Missing the mountains of Deer Lodge and Western Montana, in 1960, she and Jack located a lot in the Grizzly Peak Mountain homes in the Beartooth foothills; the cabin would become her weekend and summer mountain escape. She would trail her children through ethnic grocery stores and the Festival of Nations in the mining town of Red Lodge. There, she and Jack met their cabin neighbors from Minneapolis who became ranch partners, Vince and Janet Carpenter, with whom they enjoyed a four-decade partnership.
She was an eclectic reader, a vigilant gardener, and an available confidant to any of her children or grandchildren who needed advice or wisdom. She placed the Cicero quote at her cabin: “If you have a garden and a library, you have everything you need.” For decades, she attended her local book club (whose selections were much in demand) with a gaggle of friends, introduced to her by Judy Johnson.
Jack died in 2007 and Anne flourished with a second wind of life at 2047 Pryor Lane until 2017 when she moved to Morningstar. “It was like being on a cruise ship,” she would say. She later enjoyed the compassionate care of its Reflections Memory Care Unit since February of 2021. “I intend to live long enough to be a problem to my children,” she would joke. The Dietrich family extends its heartfelt thanks for the help to the staff of Morningstar and Stillwater Hospice.
Anne was preceded in death by her parents, Louis C. Kiefer and Etta Bauman Kiefer; her brother, Louis C. Kiefer; her husband, Jack Dietrich; and her beloved granddaughter, Natalie Anne Dietrich.
Anne is survived by her children, Paul, Janet (Dan Erikson), David (Jan), Suzy (Ryan Clarke) and Katja. Her beloved grandchildren were the light of her life: Christian (and wife Michelle) Dietrich (Paul’s son), Elizabeth Erikson (and husband Trapper Payne), Ellen Erikson (and husband Will Harris) and Zoë Erikson (Janet’s children), Rachel (David’s daughter), Megan (and husband Jon) Lovgren, Patrick and Bailey (Suzy’s children), and Jacob (Katja’s son).
Anne’s great-grandchildren Archer and Weston (Elizabeth), Finley and Addison (Megan) will grow to learn of Great Grannie Annie’s humor and wisdom.

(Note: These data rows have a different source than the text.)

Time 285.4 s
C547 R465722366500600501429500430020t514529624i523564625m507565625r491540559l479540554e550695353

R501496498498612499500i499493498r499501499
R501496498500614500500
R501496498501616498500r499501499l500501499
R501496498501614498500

She was a proud member of the Delta Gamma Sorority at the University of Montana, the Billings Chapter “S” P.E.O.; the Junior League of Billings and, in the 1990s, she served on the Fine Arts Board of the University of Montana. She also enjoyed working as a docent at the Yellowstone Art Museum.
A celebration of life will be at 11 a.m. Tuesday, Aug. 22, at Mayflower Church at 2940 Poly Drive , with a reception to follow.
In the words of Julie Andrews from The Sound of Music:
“So long, farewell, auf Wiedersehen, good night
I hate to go and leave this pretty sight
… So long, farewell, auf Wiedersehen, adieu
Adieu, adieu, to yieu and yieu and yieu”
In lieu of flowers, please consider a memorial to the Rialto Theater in Deer Lodge, the Billings Public Library Foundation, the Yellowstone Art Museum, The Mayflower Church, or a charity of your choice.